#695 wrong output of trigonometric funtions for large value of argument

[Simone Fusi]

When the argument of trigonometric functions (sin cos tan) is sufficiently large (>= 1e19) in module, the output is wrong. In particular sin and cos output the argument instead of the function. cos(1e19) = 1e19

code example:
OPEN "cos.txt" FOR OUTPUT AS #1
Dim m as long
FOR m = 1 TO 100
PRINT #1, cos(10^(m)), cos(-10^(m)), sin(10^(m)),sin(-10^(m)), tan(10^(m)), tan(-10^(m))
next m
CLOSE #1

[Matthew]

The functions break at 2^63. At this point, double-precision values have a granularity of 1024. Since sin and cos have a periodicity of ~6.28 (and tan a periodicity of half that), this renders the values pretty much meaningless anyway.

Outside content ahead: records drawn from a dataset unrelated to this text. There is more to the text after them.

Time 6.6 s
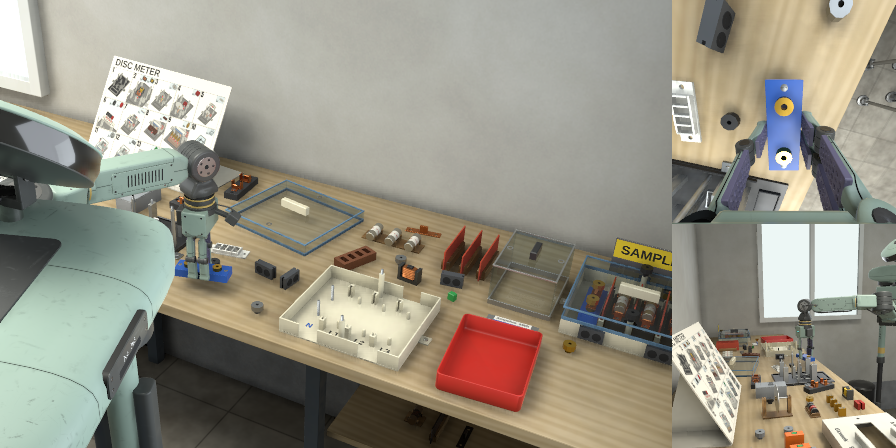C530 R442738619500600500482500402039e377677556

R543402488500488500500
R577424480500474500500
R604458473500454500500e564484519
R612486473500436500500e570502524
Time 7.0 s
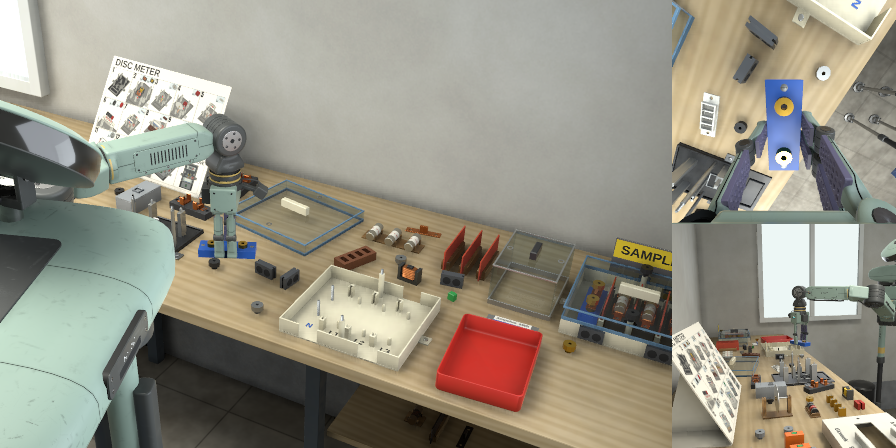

I'd suggest a way of calculating the sine/cosine of very large angles using recursion and the double angle formula, but in a quick experiment it seems the error tends to blow up, so it would become unreliable pretty quickly.

[dkl]

Am I right thinking this is the normal behaviour then? (i.e. we can't really fix this, without using floats with more precision than 64 bits)

[Matthew]

It's part of the x87 specification. I couldn't find an "official" link in Google, but these two pages among others support it:

• http://www.softeng.rl.ac.uk/st/archive/SoftEng/SESP/html/SoftwareTools/vtune/users_guide/mergedProjects/analyzer_ec/mergedProjects/reference_olh/mergedProjects/instructions/instruct32_hh/vc115.htm
• http://software.intel.com/en-us/forums/topic/289702

To fix it we'd have to reduce values modulo Pi/4*2^63 for a more "meaningful" result. If we care about accuracy, we'd have to implement long divison with a value of Pi up to about 1024+64 bits precision, otherwise really high values would degenerate into pseudorandom noise.

Another solution might be to, as the first page says, check the C2 flag and then e.g. change results to sin 0 | cos 0 | tan 0.

By the way, I added notes to the Sin/Cos/Tan wiki pages.